How can I help him to have a less stressful time, but let him have this opportunity to enjoy Christmas Festivities?
bring some earplugs or something less invasive like a headset ( lol) to block the sound? enough sweaters for 2 more kids...a bottle of water....a snack...if you spot santa claus, immediately tell him he will not be forced to go anywhere near him....things like that! and all the rest that only you can know about, since well you know him better than i do
edit: and if santa looks like he is threatening to move your way with a creepy smile, use your body as a shield.....how i wish my mother had done that for me
Have a meltdown strategy. Assume there will be one (if there isn't, no harm done, right?) The instant he seems like he's going to go, implement it. Will you be able to get to somewhere quiet - your car, a family bathroom, a bookstore? Have an escape route planned.
I related an incident with DS a while back that went well - an Uncle volunteered to take him and his cousins to the Lego store. We made clear rules ahead of time, and anytime there was a whiff of him being overwhelmed, we whisked him off to a quiet section of the mall and let him manage his feelings separate from all the stimuli. We took a break for lunch right in the middle so he had time to assess what was going on. He managed to hold it together in a very, very difficult situation, but just barely.
I agree about Santa - you can say very clearly "Thank you, Santa, my son is overwhelmed right now." (if you need to, you can add "don't worry, we'll send you a letter.") Santa is hard on most kids, not just those with AS, anyone who puts on a suit should be aware that some kids just aren't going to appreciate them no matter what.

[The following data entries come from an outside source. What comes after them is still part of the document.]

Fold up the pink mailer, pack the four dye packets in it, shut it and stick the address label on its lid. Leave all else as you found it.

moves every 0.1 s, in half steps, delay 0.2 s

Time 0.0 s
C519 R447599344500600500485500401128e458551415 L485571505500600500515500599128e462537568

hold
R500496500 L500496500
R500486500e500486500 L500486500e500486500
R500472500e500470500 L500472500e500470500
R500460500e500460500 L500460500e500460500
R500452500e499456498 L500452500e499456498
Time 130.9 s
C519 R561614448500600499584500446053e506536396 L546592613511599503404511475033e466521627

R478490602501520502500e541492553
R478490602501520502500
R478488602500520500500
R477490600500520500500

Don't be afraid to miss "important" parts of the experience if your child is showing signs of stress. Big scheme of things, the experience is not that important. More important is for your child to know that you've sensed his needs and are willing to respond to them, no matter inconvenient it seems. Every so often try to pull away from the craziness and check in with him. Let him take a sensory semi-break, and make sure he is still committed to the experience. You are always going to walk that fine line between being overly cautious and overly pushy when it comes to engaging your child with the world; I know I still am. Nudge, don't push, and remember that the world won't end if you realize you really need to leave before Santa comes.
It's kind of like why I bought season tickets for the amusement park and museum when my son was little. If I hadn't spent a minor fortune for that one day, I had an easier time understanding that I didn't need to try to maximize the experience, and could pace things by feel. It is really important that we always focus on what the child needs most in that moment. Which may not be what we've got planned.
Once you are prepared for having to leave early, guess what? Everyone will be under less pressure, you'll go with the flow with your child, and you'll probably be just fine for the entire event.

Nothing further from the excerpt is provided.